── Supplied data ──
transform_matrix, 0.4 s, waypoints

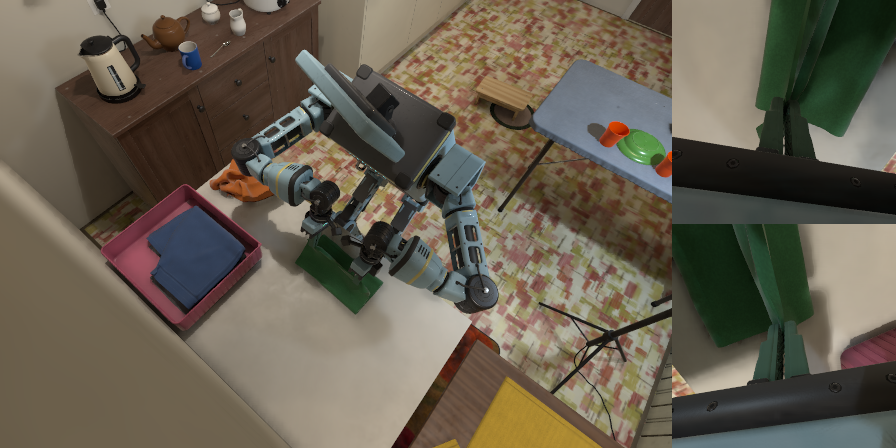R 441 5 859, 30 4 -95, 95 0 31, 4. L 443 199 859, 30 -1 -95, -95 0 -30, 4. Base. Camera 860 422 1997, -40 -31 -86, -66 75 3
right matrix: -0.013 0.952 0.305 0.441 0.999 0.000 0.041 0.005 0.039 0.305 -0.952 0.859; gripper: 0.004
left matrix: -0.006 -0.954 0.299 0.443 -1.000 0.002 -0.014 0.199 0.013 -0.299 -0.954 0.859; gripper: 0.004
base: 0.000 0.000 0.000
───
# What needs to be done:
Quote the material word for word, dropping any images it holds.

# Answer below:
transform_matrix, 0.4 s, waypoints

R 441 5 859, 30 4 -95, 95 0 31, 4. L 443 199 859, 30 -1 -95, -95 0 -30, 4. Base. Camera 860 422 1997, -40 -31 -86, -66 75 3
right matrix: -0.013 0.952 0.305 0.441 0.999 0.000 0.041 0.005 0.039 0.305 -0.952 0.859; gripper: 0.004
left matrix: -0.006 -0.954 0.299 0.443 -1.000 0.002 -0.014 0.199 0.013 -0.299 -0.954 0.859; gripper: 0.004
base: 0.000 0.000 0.000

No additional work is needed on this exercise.